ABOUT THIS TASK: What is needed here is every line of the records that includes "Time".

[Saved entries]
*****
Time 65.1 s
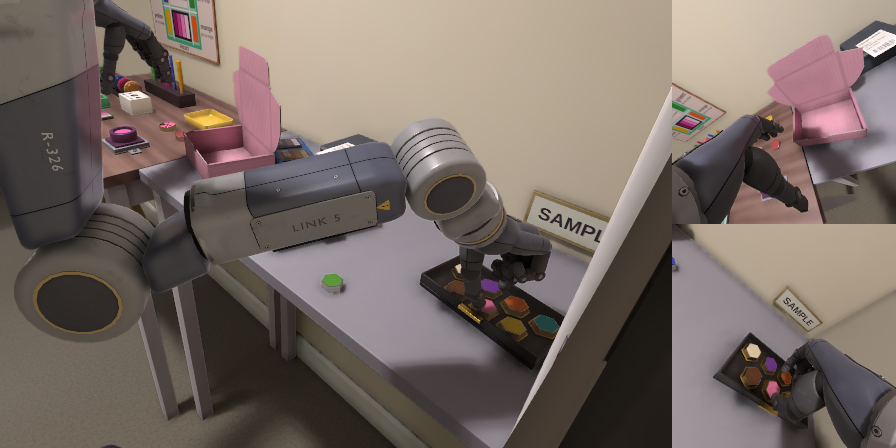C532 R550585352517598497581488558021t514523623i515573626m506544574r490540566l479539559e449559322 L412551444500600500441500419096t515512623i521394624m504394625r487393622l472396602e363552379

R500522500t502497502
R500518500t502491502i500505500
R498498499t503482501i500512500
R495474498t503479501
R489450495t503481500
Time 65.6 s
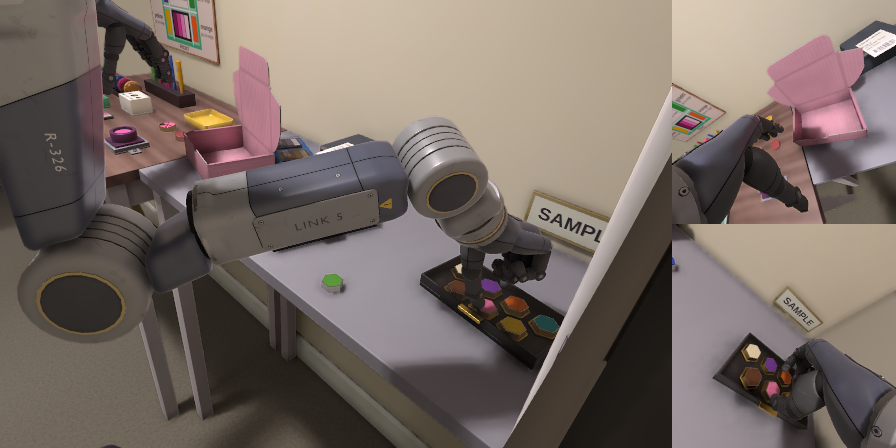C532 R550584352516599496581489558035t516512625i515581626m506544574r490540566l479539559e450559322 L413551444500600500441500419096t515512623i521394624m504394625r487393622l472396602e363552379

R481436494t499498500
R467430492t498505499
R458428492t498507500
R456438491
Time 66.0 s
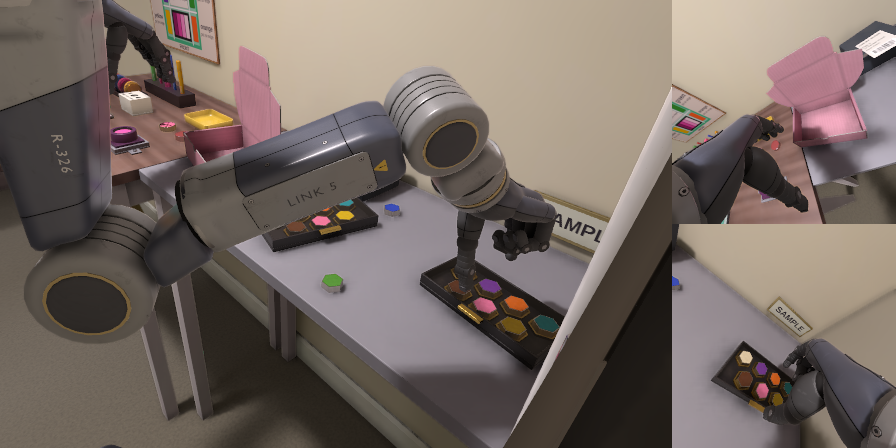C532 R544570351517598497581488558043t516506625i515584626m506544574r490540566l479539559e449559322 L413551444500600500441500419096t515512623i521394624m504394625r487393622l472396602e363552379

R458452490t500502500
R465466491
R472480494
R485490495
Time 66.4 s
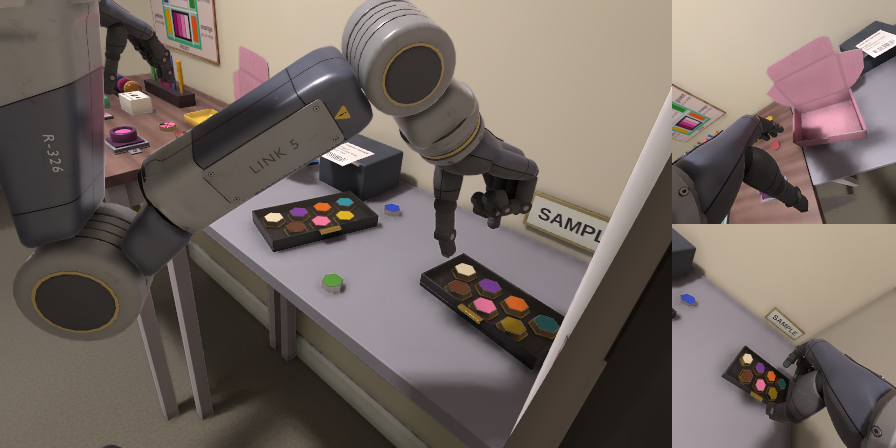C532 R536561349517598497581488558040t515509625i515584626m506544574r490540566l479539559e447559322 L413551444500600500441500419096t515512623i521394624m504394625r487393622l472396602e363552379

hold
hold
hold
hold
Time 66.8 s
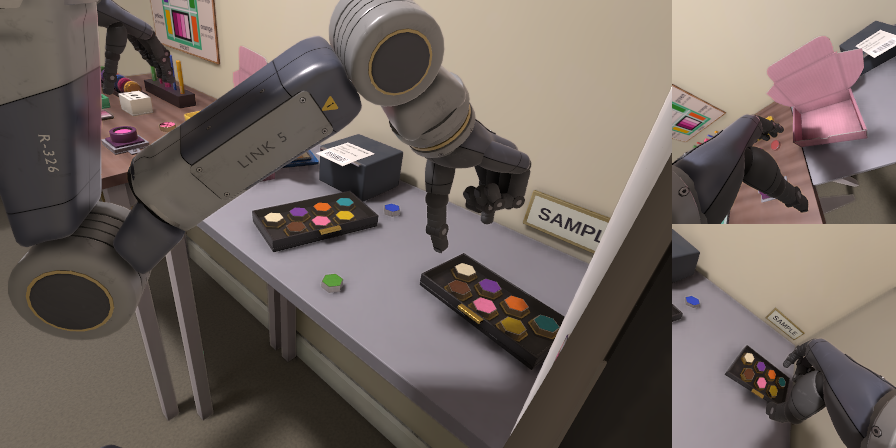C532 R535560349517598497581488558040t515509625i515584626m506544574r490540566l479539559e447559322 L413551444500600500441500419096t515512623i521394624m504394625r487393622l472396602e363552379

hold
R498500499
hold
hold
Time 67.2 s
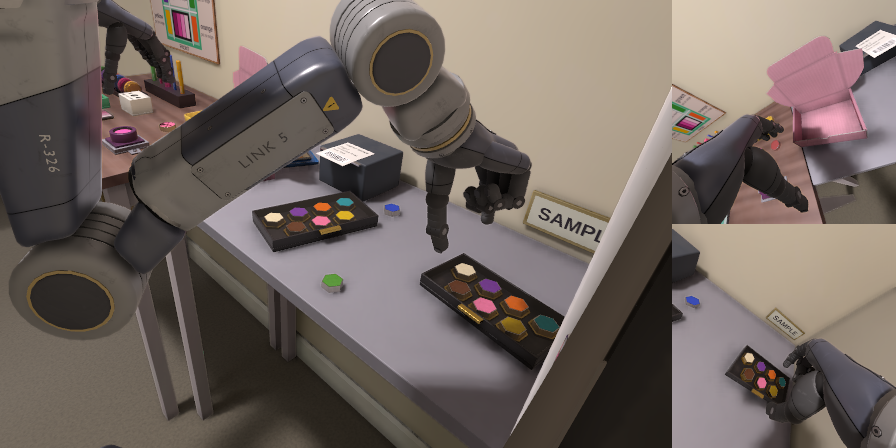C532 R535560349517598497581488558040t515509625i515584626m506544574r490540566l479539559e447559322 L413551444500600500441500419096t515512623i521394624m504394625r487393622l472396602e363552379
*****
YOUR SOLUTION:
Time 65.1 s
Time 65.6 s
Time 66.0 s
Time 66.4 s
Time 66.8 s
Time 67.2 s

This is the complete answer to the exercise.